Dr Cooke describes acceptance as “an evolving area”, including for anxiety and psychosis, but this opinion is based on “personal communications with Professor Pat McGorry”. He does note the potential for psychosis. It is hardly an unequivocal voice of support for the treatment, particularly in circumstances where the potential for abuse is noted, and Dr Cooke’s concerns about supervision and dosage.
CONCLUSION
Although I have dealt with the Diab criteria in a systematic way, consistent with how the case was presented by the parties, the essential question is whether the treatment is reasonably necessary. The applicant must prove his case on the balance of probabilities.
The applicant provides evidence, from a lay perspective, that medicinal cannabis has been useful to him in the treatment of his ongoing post-traumatic stress disorder symptoms. This lay evidence is just one piece of the puzzle, and the case must be considered on all of the evidence. Otherwise every dispute where the applicant achieves some benefit for treatment would be necessarily decided in favour of the worker. It is not simply enough to say that it is better that the worker have it than not.
The applicant finds some support in the medical evidence. Dr Hardy supports it, largely unequivocally. Dr Cooke, his treating general practitioner, provides somewhat more circumspect report. Dr Gorman, for the respondent, does not support the treatment as being reasonably necessary.

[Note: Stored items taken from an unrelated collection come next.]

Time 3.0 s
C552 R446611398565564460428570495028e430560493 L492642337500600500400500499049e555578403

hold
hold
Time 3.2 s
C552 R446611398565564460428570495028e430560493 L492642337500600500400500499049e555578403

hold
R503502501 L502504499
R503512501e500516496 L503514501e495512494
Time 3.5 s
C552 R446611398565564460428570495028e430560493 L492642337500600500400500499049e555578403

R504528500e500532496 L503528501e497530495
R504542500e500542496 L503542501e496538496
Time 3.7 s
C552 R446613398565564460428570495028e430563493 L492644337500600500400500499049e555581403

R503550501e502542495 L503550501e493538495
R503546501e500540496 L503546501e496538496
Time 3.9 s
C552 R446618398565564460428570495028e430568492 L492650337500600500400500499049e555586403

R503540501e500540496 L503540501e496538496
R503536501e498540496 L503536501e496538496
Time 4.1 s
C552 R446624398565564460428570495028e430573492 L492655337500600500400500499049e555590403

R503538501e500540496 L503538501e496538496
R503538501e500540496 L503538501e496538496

As I expressed earlier, my greatest concern in this case is the lack of evidence from a psychiatrist. This weighs heavily against the applicant. I am being asked to make conclusions without a sufficient medical, or medico-legal expert opinion in support. Whilst I don’t doubt that Dr Hardy has a great deal of expertise, as do Dr Cooke and Dr Gorman, they are not psychiatrists. In fact it appears that Mr Denshire has not seen a psychiatrist on a treatment-related basis. He has not undertaken any specific post-traumatic stress disorder related treatment or attended any specific programs designed to treat the post-traumatic stress disorder he suffers with. I find it difficult to accept that most available treatments have been tried, as concluded by Dr Hardy, in the absence of such evidence. Dr Hardy goes further to suggest other potential treatments including Psilocybin and MDMA for “treatment-resistant PTSD”. There is insufficient evidence to conclude in present circumstances that Mr Denshire’s post-traumatic stress disorder is “treatment-resistant”, particularly in the absence of psychiatric opinion in support.

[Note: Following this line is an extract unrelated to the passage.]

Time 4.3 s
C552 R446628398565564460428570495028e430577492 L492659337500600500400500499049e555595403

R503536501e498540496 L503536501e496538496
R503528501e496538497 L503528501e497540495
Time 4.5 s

There is also the concern around misuse of cannabis. It is not the Commission’s role, once treatment has been determined as reasonably necessary, to determine how that treatment is to be used by the applicant. There may be many cases where proposed treatment, that has been approved, is not undertaken. There are certainly cases where there is the potential for misuse, such as matters that involve strong narcotics.

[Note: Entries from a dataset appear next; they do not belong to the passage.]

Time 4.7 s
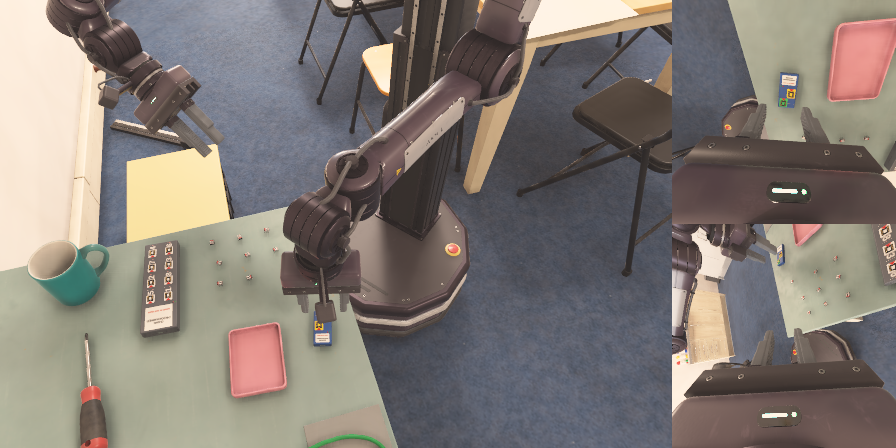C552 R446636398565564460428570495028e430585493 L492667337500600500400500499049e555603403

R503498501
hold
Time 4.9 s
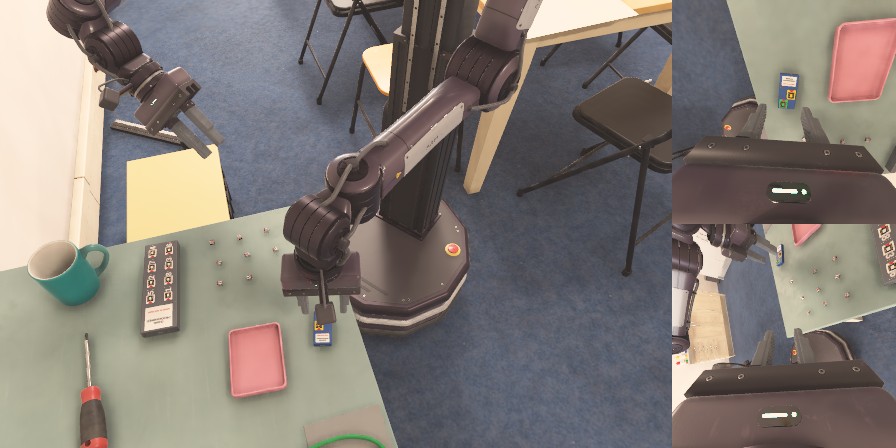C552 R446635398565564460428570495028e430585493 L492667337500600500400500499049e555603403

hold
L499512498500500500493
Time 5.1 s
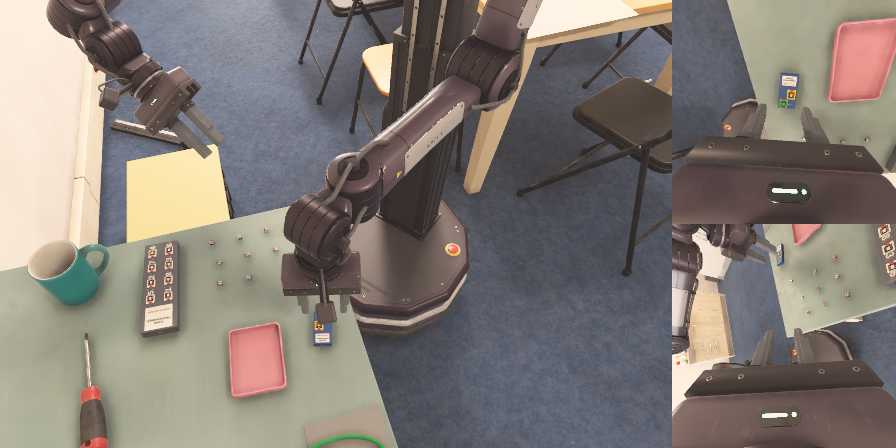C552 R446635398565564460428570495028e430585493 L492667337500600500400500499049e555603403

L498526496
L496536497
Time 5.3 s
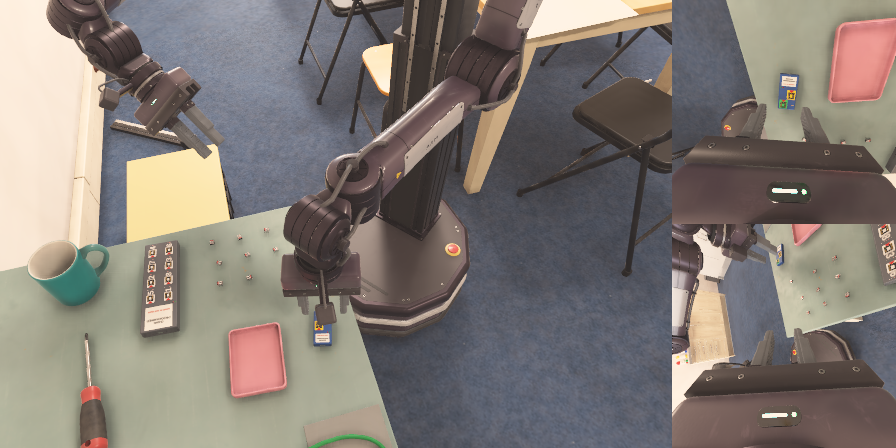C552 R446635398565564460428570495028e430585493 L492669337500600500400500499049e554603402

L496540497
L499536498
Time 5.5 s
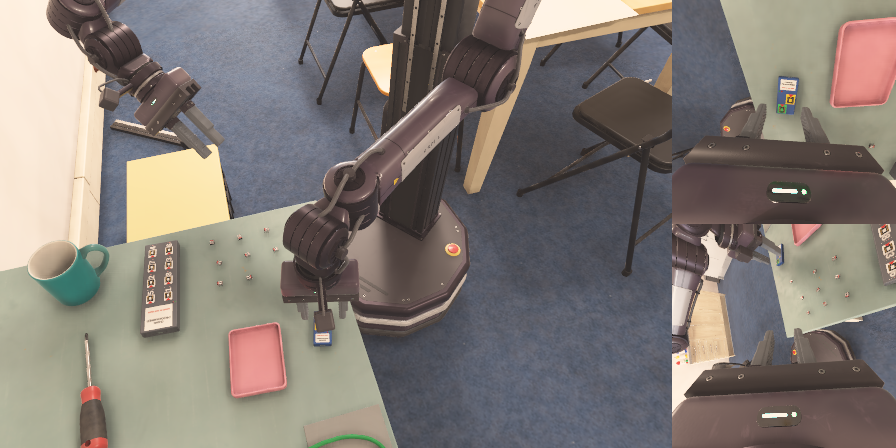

However, Dr Cooke notes that there is inadequate supervision and Dr Gorman notes the potential addictive nature of the treatment modality. I must give some weight to that issue. It was addressed as a “risk” issue which may be appropriate, but that does not mean that I can ignore it.
Further absent from the medical evidence in this case is the actual prescriber of the past treatments claimed and undertaken by Mr Denshire, that were obtained through an online system. Dr Saikia (understandably) has provided no evidence in this case, other than the receipts attached to the Application. His views on the treatment are unknown.
In all of the circumstances, and for the reasons outlined above, I am not satisfied that the treatment claimed, on a past and future basis, is reasonably necessary. Accordingly, I will make an award for the respondent.